Therefore, it is possible to calculate the oil temperature Te corresponding to an arbitrary kinematic viscosity ν (oil viscosity) using the above formula (2). Thus, in the microcomputer 30, the kinematic viscosity ν of the oil to be discharged from the pump 12 is acquired from the relationship between the motor current value Im and the motor rotation speed N detected during operation of the electric oil pump 10. The oil temperature Te corresponding to the acquired oil viscosity (kinematic viscosity ν) is estimated (calculated) using the above formula (2).

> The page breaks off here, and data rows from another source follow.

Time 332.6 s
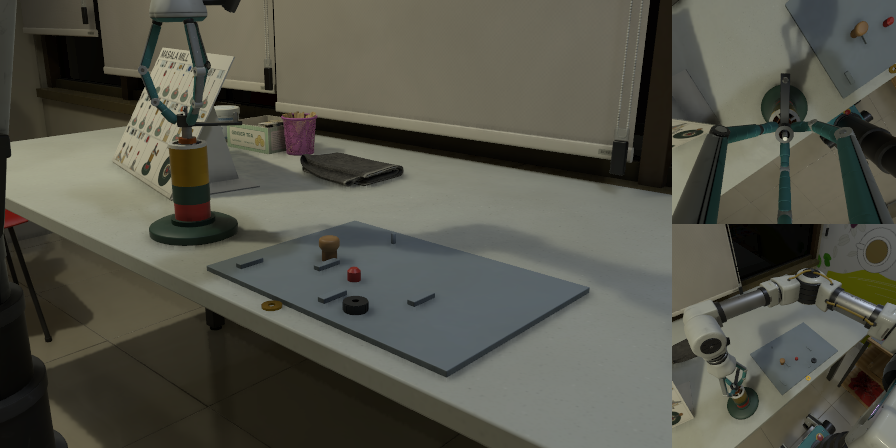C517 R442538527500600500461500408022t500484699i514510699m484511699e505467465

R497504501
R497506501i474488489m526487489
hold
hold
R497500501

Accordingly, the electric oil pump device 100 controls the output of the electric oil pump 10 (current control of the motor 11) while adjusting Kp, Ki, and Kd of the feedback control related to the motor current value Im or the motor rotation speed N based on the estimated oil temperature Te (oil viscosity). As a result, the present motor current value Im can be quickly brought close to the target current value Itg.
As shown in FIG. 1, the motor current value Im (see FIG. 2) is grasped by the microcomputer 30 side based on the voltage between both the terminals of the shunt resistor 41 detected by the current detection circuit 42. Furthermore, the motor rotation speed N (see FIG. 2) is grasped by the microcomputer 30 side based on the number of poles of the motor 11 and zero cross point (phase at the time when the induced voltage waveform becomes ½ of its amplitude) counts in the waveform of the induced voltage generated in each of the three wires (the U-phase drive coil, the V-phase drive coil, and the W-phase drive coil) of the motor 11 during rotation.
In the first embodiment, the microcomputer 30 determines the excessive or deficient state of at least one of the hydraulic pressure or the oil discharge amount of the electric oil pump 10 based on the estimated oil temperature Te (oil viscosity), and adjusts Kp, Ki, and Kd of the feedback control related to the motor current value Im or the motor rotation speed N so as to avoid the excessive or deficient state.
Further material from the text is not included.